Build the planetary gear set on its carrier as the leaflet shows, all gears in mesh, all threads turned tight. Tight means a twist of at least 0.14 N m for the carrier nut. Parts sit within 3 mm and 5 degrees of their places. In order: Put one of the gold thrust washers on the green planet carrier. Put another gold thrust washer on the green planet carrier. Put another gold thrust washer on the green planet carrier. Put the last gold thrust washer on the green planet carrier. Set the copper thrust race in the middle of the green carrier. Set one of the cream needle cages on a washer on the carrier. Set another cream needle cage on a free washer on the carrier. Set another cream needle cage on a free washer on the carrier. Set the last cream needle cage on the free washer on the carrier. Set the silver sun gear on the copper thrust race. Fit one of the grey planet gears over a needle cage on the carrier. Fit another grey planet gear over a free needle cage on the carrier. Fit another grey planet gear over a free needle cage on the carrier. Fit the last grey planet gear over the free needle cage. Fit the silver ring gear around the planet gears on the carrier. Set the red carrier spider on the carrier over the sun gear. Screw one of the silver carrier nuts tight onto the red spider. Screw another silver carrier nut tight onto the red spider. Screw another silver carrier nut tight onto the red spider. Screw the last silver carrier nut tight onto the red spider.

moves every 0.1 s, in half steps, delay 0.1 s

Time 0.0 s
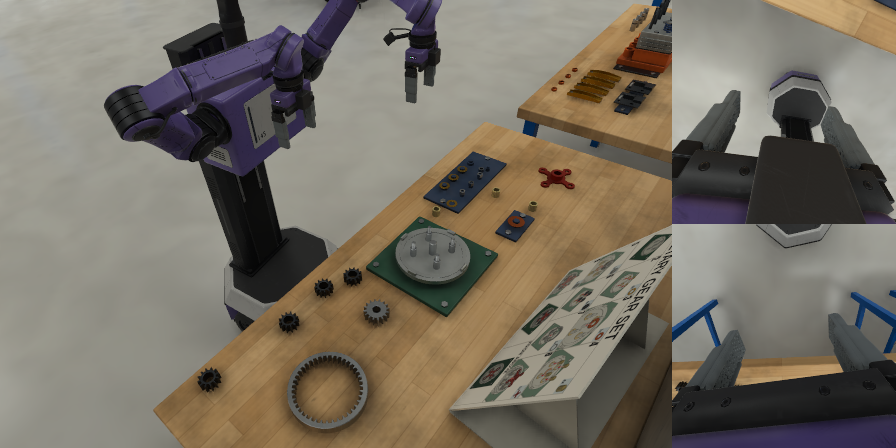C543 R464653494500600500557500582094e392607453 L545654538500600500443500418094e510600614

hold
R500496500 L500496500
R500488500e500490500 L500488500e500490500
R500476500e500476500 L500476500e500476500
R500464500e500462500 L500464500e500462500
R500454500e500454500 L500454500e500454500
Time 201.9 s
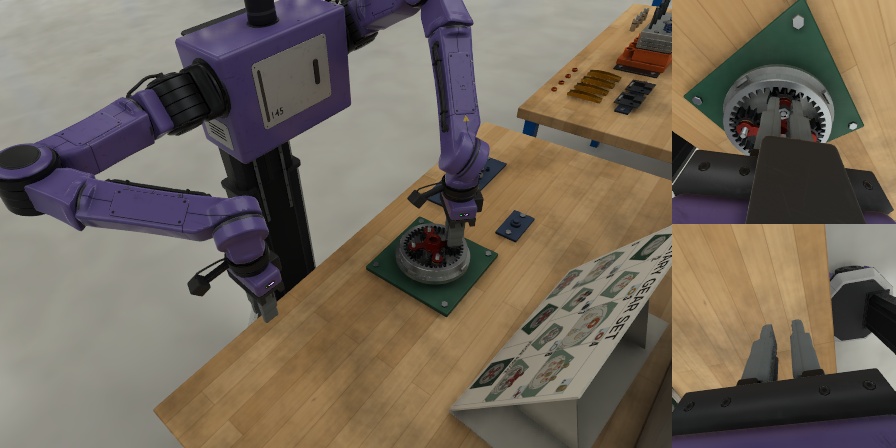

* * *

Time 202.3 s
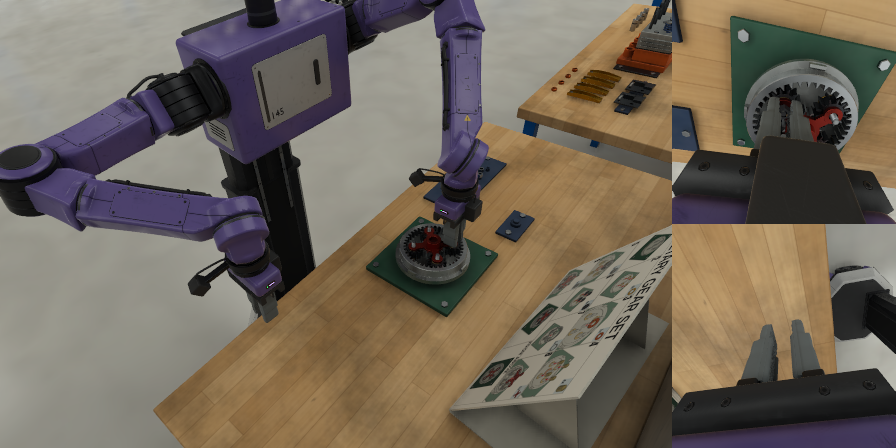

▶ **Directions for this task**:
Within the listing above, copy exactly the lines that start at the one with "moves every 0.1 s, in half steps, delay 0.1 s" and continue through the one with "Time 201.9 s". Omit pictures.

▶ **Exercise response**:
moves every 0.1 s, in half steps, delay 0.1 s

Time 0.0 s
C543 R464653494500600500557500582094e392607453 L545654538500600500443500418094e510600614

hold
R500496500 L500496500
R500488500e500490500 L500488500e500490500
R500476500e500476500 L500476500e500476500
R500464500e500462500 L500464500e500462500
R500454500e500454500 L500454500e500454500
Time 201.9 s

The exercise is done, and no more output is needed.